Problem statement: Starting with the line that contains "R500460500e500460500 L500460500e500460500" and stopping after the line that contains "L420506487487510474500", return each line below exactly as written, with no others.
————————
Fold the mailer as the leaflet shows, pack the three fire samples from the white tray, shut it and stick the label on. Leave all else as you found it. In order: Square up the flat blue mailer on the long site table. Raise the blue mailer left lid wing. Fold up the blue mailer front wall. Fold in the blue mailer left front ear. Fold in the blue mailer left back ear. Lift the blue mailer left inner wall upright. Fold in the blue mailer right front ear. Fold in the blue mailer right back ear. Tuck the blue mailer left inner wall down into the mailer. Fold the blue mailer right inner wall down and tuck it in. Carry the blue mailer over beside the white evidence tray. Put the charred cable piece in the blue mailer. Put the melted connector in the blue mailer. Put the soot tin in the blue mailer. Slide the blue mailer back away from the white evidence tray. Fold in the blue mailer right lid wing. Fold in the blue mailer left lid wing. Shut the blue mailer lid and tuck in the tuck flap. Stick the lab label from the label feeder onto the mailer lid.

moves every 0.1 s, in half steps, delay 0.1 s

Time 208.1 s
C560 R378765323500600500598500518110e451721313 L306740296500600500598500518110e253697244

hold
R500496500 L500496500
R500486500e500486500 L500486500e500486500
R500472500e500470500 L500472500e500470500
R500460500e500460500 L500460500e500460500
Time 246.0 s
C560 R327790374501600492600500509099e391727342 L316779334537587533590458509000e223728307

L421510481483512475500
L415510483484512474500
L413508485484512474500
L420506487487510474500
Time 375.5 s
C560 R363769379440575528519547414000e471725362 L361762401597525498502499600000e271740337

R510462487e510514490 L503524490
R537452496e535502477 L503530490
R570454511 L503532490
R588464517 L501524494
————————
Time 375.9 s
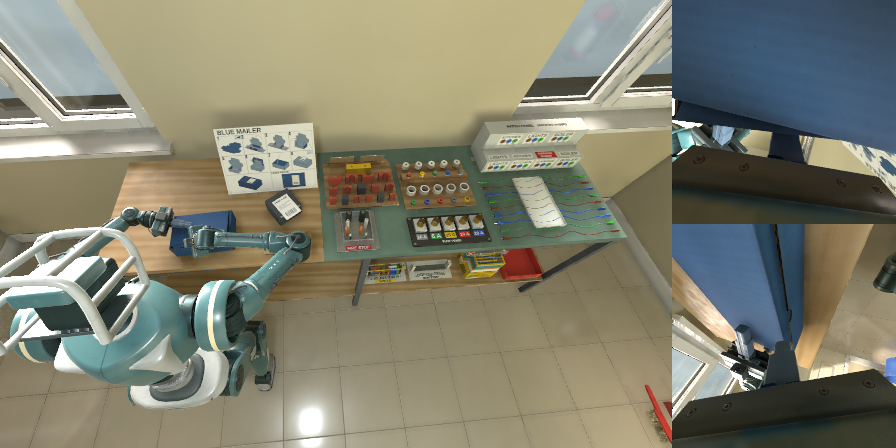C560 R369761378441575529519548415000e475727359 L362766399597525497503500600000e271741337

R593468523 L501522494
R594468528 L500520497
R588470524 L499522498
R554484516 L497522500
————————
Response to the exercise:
R500460500e500460500 L500460500e500460500
Time 246.0 s
C560 R327790374501600492600500509099e391727342 L316779334537587533590458509000e223728307

L421510481483512475500
L415510483484512474500
L413508485484512474500
L420506487487510474500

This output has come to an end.